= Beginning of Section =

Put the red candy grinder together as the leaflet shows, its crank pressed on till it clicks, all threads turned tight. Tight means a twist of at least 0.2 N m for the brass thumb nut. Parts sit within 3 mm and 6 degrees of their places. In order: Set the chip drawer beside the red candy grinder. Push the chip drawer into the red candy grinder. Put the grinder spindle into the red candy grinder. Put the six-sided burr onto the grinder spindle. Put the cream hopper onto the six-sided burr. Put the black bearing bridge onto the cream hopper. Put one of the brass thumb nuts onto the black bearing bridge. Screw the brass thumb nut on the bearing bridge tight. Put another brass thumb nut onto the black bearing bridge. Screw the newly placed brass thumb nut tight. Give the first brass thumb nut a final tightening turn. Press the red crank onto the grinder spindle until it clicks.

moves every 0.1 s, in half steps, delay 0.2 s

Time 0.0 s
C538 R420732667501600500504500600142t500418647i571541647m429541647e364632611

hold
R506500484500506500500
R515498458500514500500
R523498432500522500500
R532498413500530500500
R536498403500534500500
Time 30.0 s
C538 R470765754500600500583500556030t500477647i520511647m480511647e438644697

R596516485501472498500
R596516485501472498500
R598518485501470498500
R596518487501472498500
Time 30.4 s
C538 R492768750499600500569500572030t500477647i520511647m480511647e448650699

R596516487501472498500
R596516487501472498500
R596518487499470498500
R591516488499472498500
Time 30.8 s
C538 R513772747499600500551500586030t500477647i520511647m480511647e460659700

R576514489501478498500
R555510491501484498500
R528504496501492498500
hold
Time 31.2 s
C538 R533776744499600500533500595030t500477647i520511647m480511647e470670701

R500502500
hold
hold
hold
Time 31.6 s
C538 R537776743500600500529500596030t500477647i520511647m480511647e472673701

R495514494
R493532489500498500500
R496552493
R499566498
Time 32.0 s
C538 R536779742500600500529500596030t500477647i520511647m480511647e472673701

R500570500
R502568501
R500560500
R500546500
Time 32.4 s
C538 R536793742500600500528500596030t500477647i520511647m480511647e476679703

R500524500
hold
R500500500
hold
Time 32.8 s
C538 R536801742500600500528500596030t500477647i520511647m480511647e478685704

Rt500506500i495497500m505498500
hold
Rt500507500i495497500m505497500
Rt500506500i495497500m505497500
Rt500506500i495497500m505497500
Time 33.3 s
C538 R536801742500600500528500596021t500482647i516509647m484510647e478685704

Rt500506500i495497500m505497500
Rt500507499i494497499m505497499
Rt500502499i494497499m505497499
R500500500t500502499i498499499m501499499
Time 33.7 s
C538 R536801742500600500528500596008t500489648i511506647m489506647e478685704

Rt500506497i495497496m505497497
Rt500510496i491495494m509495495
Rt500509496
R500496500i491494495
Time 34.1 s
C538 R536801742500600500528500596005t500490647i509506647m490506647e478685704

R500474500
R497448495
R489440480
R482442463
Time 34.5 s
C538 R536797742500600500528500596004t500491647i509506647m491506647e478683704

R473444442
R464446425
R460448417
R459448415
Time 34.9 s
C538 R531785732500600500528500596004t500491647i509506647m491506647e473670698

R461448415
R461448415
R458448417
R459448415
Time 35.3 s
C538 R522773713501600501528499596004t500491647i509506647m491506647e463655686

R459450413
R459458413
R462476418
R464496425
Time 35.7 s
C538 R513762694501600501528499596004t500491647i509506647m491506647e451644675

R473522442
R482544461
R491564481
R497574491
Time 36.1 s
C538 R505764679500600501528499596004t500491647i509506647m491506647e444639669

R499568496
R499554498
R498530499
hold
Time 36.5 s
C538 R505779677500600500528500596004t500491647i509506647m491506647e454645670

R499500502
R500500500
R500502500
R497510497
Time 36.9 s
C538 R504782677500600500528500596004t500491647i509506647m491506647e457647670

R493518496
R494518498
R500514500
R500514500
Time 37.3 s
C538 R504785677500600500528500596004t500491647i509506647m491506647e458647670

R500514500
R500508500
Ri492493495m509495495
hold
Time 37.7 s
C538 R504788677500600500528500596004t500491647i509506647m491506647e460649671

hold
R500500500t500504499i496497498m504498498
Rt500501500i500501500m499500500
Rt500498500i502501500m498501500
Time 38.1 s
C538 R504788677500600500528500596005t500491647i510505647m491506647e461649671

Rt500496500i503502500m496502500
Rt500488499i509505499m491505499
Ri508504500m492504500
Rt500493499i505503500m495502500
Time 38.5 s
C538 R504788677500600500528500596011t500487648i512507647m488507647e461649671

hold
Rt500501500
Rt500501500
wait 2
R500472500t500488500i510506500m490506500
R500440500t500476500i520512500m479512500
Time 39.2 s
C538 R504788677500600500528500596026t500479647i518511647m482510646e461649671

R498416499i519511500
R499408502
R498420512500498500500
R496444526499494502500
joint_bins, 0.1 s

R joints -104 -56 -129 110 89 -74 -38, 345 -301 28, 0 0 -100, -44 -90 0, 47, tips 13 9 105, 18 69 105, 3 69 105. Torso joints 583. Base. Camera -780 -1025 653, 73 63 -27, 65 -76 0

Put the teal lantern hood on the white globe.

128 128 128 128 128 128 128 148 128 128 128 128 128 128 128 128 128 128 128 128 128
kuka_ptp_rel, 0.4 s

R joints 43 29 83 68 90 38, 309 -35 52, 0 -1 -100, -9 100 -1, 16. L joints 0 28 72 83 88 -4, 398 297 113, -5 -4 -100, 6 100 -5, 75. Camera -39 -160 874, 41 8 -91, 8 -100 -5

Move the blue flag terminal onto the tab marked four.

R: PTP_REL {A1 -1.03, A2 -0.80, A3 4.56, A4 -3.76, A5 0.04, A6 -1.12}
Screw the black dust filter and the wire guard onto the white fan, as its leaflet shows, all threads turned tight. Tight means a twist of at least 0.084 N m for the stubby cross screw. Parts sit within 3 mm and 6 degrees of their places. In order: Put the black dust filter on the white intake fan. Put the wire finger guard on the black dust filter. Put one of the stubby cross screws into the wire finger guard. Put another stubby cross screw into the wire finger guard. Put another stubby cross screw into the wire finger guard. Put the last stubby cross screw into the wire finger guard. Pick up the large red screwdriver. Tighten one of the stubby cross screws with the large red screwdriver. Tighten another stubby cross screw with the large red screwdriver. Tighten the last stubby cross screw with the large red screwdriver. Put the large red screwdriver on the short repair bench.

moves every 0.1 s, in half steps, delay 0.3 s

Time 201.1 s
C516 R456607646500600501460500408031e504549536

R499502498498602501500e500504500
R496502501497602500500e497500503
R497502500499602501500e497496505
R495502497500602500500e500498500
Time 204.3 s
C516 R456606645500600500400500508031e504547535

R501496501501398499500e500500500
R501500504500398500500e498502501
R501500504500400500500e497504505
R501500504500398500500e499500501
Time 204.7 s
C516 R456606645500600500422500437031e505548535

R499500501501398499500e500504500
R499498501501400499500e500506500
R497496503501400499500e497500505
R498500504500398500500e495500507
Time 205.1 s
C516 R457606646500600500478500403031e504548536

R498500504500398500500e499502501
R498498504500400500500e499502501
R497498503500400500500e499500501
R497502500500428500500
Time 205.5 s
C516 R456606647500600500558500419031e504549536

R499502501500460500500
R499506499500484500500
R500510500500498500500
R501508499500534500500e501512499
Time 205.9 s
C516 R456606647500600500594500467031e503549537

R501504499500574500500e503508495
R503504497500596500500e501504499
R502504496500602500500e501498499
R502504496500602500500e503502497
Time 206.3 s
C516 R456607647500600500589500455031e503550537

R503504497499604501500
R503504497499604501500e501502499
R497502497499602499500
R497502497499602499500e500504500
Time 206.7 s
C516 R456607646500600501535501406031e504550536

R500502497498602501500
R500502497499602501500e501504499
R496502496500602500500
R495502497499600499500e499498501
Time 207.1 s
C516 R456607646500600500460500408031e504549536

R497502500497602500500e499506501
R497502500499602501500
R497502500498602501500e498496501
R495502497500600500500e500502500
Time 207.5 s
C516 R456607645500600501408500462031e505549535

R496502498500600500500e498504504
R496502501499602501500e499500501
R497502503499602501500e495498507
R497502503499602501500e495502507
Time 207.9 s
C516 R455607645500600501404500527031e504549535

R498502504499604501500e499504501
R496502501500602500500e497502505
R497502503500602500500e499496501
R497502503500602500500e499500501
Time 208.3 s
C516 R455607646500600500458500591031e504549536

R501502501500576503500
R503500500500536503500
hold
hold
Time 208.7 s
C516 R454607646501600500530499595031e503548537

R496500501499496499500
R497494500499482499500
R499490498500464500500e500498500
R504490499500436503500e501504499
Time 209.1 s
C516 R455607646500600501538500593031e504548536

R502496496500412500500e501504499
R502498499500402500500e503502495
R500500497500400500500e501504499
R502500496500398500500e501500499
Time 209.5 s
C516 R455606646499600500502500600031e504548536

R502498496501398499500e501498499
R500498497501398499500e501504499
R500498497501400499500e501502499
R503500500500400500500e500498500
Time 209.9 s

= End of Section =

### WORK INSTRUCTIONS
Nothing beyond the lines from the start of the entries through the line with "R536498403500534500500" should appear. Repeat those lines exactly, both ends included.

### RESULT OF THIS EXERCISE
Put the red candy grinder together as the leaflet shows, its crank pressed on till it clicks, all threads turned tight. Tight means a twist of at least 0.2 N m for the brass thumb nut. Parts sit within 3 mm and 6 degrees of their places. In order: Set the chip drawer beside the red candy grinder. Push the chip drawer into the red candy grinder. Put the grinder spindle into the red candy grinder. Put the six-sided burr onto the grinder spindle. Put the cream hopper onto the six-sided burr. Put the black bearing bridge onto the cream hopper. Put one of the brass thumb nuts onto the black bearing bridge. Screw the brass thumb nut on the bearing bridge tight. Put another brass thumb nut onto the black bearing bridge. Screw the newly placed brass thumb nut tight. Give the first brass thumb nut a final tightening turn. Press the red crank onto the grinder spindle until it clicks.

moves every 0.1 s, in half steps, delay 0.2 s

Time 0.0 s
C538 R420732667501600500504500600142t500418647i571541647m429541647e364632611

hold
R506500484500506500500
R515498458500514500500
R523498432500522500500
R532498413500530500500
R536498403500534500500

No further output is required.